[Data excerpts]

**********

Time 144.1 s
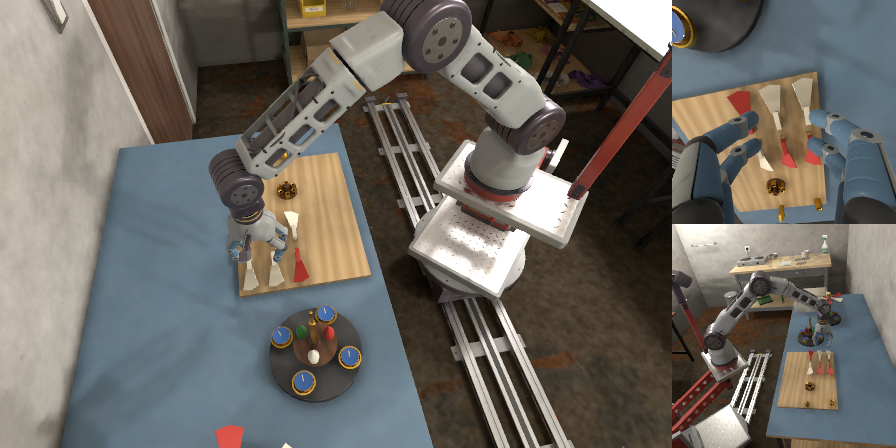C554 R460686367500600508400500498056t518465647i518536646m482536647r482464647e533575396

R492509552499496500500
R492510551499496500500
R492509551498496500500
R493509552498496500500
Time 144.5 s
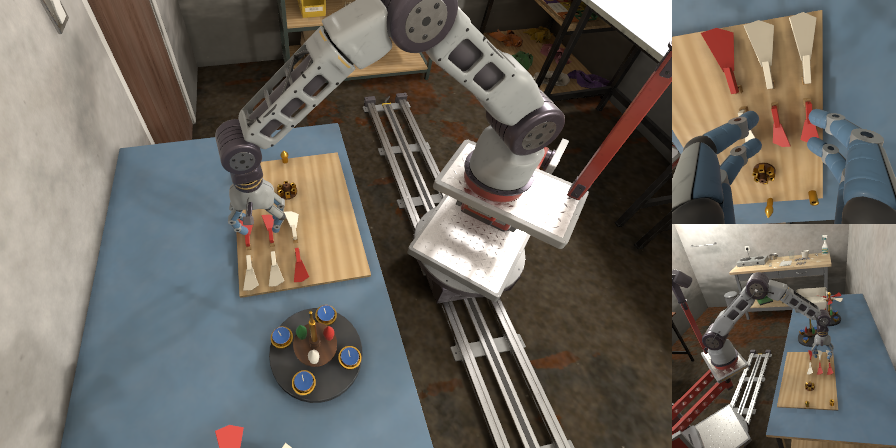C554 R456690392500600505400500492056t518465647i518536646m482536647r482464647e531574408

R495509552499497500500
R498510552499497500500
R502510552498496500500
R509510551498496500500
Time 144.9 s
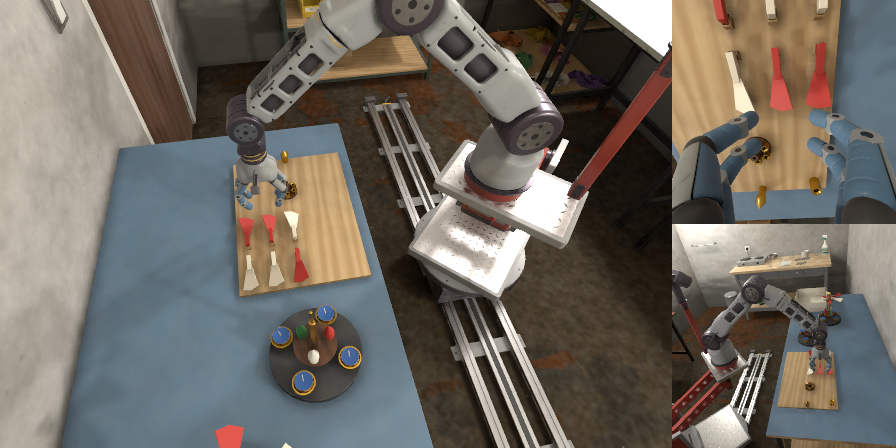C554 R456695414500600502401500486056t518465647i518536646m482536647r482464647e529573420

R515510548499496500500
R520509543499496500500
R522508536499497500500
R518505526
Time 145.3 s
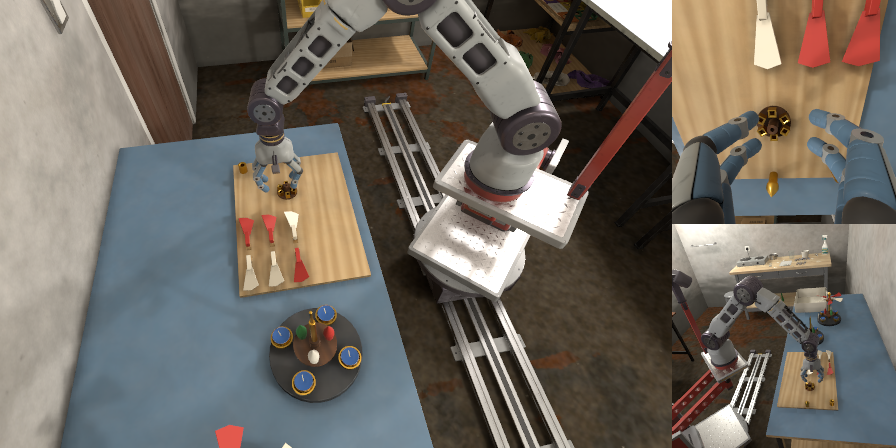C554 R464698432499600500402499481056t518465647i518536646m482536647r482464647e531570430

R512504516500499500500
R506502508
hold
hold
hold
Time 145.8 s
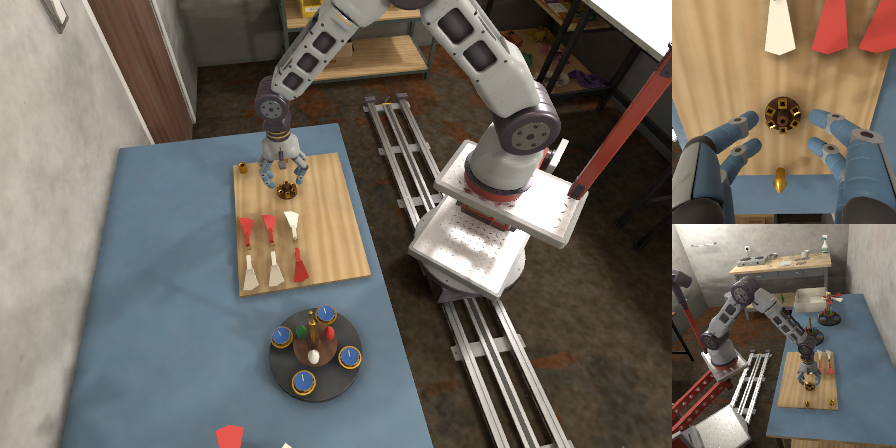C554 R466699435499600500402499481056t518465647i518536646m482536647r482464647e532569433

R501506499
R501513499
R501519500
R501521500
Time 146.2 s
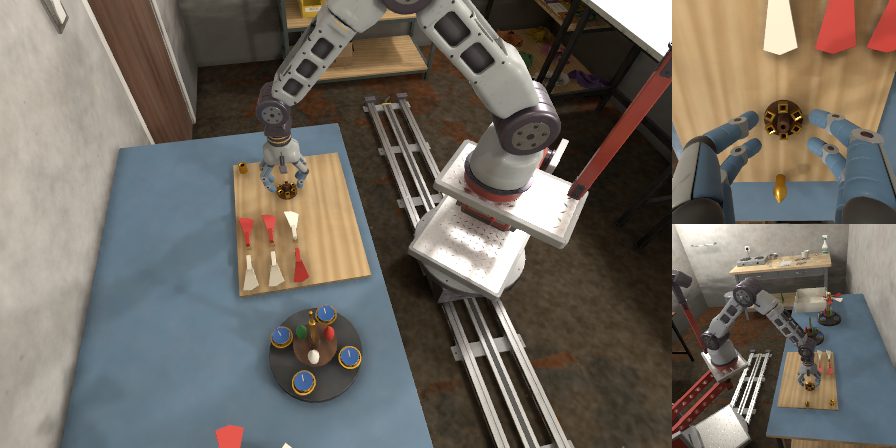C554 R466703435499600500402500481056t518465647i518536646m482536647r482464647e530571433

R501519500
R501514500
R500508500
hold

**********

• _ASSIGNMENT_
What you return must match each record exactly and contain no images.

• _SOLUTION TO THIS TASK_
Time 144.1 s
C554 R460686367500600508400500498056t518465647i518536646m482536647r482464647e533575396

R492509552499496500500
R492510551499496500500
R492509551498496500500
R493509552498496500500
Time 144.5 s
C554 R456690392500600505400500492056t518465647i518536646m482536647r482464647e531574408

R495509552499497500500
R498510552499497500500
R502510552498496500500
R509510551498496500500
Time 144.9 s
C554 R456695414500600502401500486056t518465647i518536646m482536647r482464647e529573420

R515510548499496500500
R520509543499496500500
R522508536499497500500
R518505526
Time 145.3 s
C554 R464698432499600500402499481056t518465647i518536646m482536647r482464647e531570430

R512504516500499500500
R506502508
hold
hold
hold
Time 145.8 s
C554 R466699435499600500402499481056t518465647i518536646m482536647r482464647e532569433

R501506499
R501513499
R501519500
R501521500
Time 146.2 s
C554 R466703435499600500402500481056t518465647i518536646m482536647r482464647e530571433

R501519500
R501514500
R500508500
hold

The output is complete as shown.